In some implementations, the engines described herein can be separated, combined or incorporated into a single or combined engine. The engines depicted in the figures are not intended to limit the systems described here to the software architectures shown in the figures.

A number of embodiments have been described. Nevertheless, it will be understood that various modifications can be made without departing from the spirit and scope of the processes and techniques described herein. In addition, the logic flows depicted in the figures do not require the particular order shown, or sequential order, to achieve desirable results. In addition, other steps can be provided, or steps can be eliminated, from the described flows, and other components can be added to, or removed from, the described systems. Accordingly, other embodiments are within the scope of the following claims.

Claims

1. A computing device implemented method comprising: receiving an image that includes textual content in at least one font; andidentifying the at least one font represented in the received image using a machine learning system, the machine learning system being trained using images representing a plurality of training fonts, wherein a portion of the training images includes synthetic text located in the foreground and being positioned over captured background imagery, and a portion of the training images is distorted when captured by at least one of image capture conditions and capture equipment, wherein the identified at least one font is represented by one element of a plurality of elements of a data vector provided by the machine learning system.
2. The computing device implemented method of claim 1, wherein the text located in the foreground is synthetically augmented.
3. The computing device implemented method of claim 2, wherein synthetic augmentation is provided in a two-step process.
4. The computing device implemented method of claim 2, wherein the text is synthetically augmented based upon one or more predefined conditions.
5. The computing device implemented method of claim 1, wherein the text located in the foreground is undistorted.
6. The computing device implemented method of claim 1, wherein the captured background imagery is predominately absent text.
7. The computing device implemented method of claim 1, wherein the text located in the foreground is randomly positioned in the portion of training images.
8. The computing device implemented method of claim 1, wherein prior to the text being located in the foreground, a portion of the text is removed.
9. The computing device implemented method of claim 1, wherein the captured background imagery is distorted when captured.
10. The computing device implemented method of claim 1, wherein font similarity is used to identify the at least one font.
11. The computing device implemented method of claim 1, wherein similarity of fonts in multiple image segments is used to identify the at least one font.
12. The computing device implemented method of claim 1, wherein the machine learning system is trained by using transfer learning.
13. The computing device implemented method of claim 1, wherein an output of the machine learning system represents each font used to train the machine learning system.
14. The computing device implemented method of claim 13, wherein the output of the machine learning system provides a level of confidence for each font used to train the machine learning system.
15. The computing device implemented method of claim 1, wherein a subset of the output of the machine learning system is scaled and a remainder of the output is removed.
16. The computing device implemented method of claim 1, wherein some of the training images are absent identification.

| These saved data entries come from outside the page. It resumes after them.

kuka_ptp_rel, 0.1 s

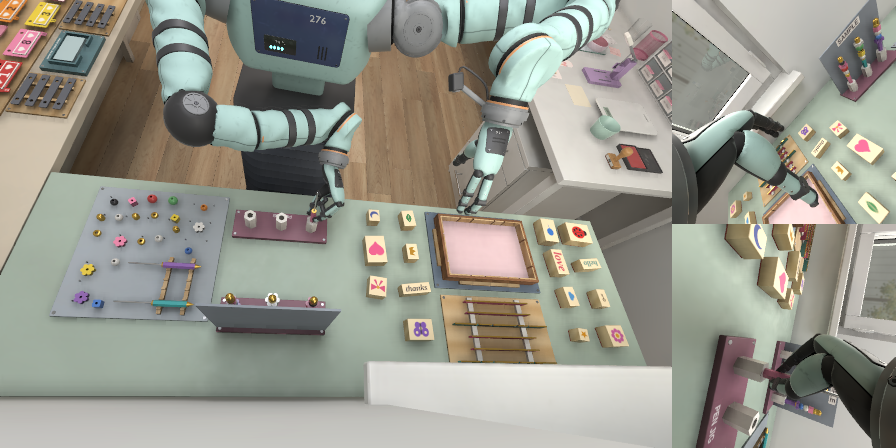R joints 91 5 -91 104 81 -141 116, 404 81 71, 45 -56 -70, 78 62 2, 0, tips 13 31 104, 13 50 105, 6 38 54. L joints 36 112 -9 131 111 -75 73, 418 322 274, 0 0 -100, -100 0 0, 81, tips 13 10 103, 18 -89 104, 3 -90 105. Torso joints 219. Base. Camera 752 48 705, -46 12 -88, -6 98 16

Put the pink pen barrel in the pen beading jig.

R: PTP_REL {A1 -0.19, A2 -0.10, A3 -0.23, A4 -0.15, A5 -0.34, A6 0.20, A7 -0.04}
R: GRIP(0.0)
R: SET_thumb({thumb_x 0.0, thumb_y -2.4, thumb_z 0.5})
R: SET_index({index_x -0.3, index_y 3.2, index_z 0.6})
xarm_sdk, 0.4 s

17. The computing device implemented method of claim 1, wherein identifying the at least one font represented in the received image using the machine learning system includes using additional images received by the machine learning system.
18. The computing device implemented method of claim 17, wherein outputs of the machine learning system for the received image and the additional images are combined to identify the at least one font.

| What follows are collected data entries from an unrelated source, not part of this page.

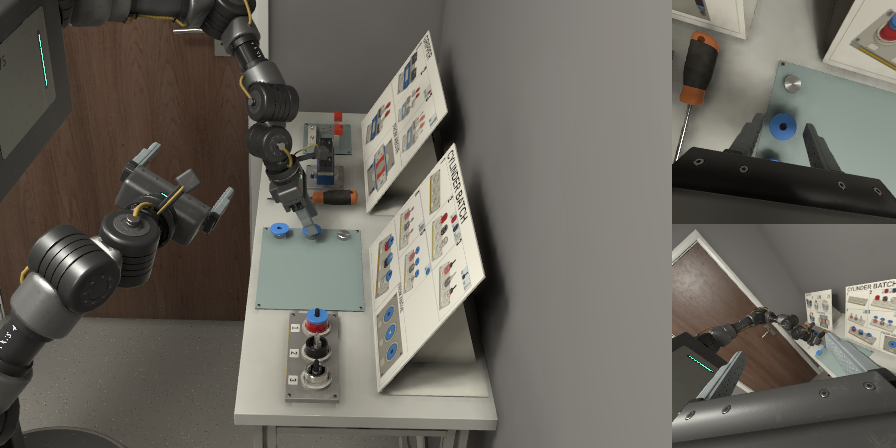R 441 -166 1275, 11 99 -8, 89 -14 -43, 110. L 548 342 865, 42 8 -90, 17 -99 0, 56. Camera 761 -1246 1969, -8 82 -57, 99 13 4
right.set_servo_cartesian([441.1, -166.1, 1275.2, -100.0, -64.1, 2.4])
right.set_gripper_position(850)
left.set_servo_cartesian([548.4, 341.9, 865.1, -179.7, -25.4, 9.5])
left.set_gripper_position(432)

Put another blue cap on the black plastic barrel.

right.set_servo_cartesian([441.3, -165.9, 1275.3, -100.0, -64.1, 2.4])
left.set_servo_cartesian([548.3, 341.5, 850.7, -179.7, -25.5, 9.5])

19. The computing device implemented method of claim 1, wherein the machine learning system comprises a generative adversarial network (GAN).
20. The computing device implemented method of claim 19, wherein the generative adversarial network (GAN) comprises a generator neural network and a discriminator neural network.
21. A system comprising: a computing device comprising:a memory configured to store instructions; anda processor to execute the instructions to perform operations comprising:receiving an image that includes textual content in at least one font; andidentifying the at least one font represented in the received image using a machine learning system, the machine learning system being trained using images representing a plurality of training fonts, wherein a portion of the training images includes synthetic text located in the foreground and being positioned over captured background imagery, and a portion of the training images is distorted when captured by at least one of image capture conditions and capture equipment, wherein the identified at least one font is represented by one element of a plurality of elements of a data vector provided by the machine learning system.
22. The system of claim 21, wherein the text located in the foreground is synthetically augmented.
23. The system of claim 22, wherein synthetic augmentation is provided in a two-step process.
24. The computing device implemented method of claim 22, wherein the text is synthetically augmented based upon one or more predefined conditions.
25. The system of claim 21, wherein the text located in the foreground is undistorted.
26. The system of claim 21, wherein the captured background imagery is predominately absent text.
27. The system of claim 21, wherein the text located in the foreground is randomly positioned in the portion of training images.
28. The system of claim 21, wherein prior to the text being located in the foreground, a portion of the text is removed.
29. The system of claim 21, wherein the captured background imagery is distorted when captured.
30. The system of claim 21, wherein font similarity is used to identify the at least one font.
31. The system of claim 21, wherein similarity of fonts in multiple image segments is used to identify the at least one font.
32. The system of claim 21, wherein the machine learning system is trained by using transfer learning.
33. The system of claim 21, wherein an output of the machine learning system represents each font used to train the machine learning system.
34. The system of claim 33, wherein the output of the machine learning system provides a level of confidence for each font used to train the machine learning system.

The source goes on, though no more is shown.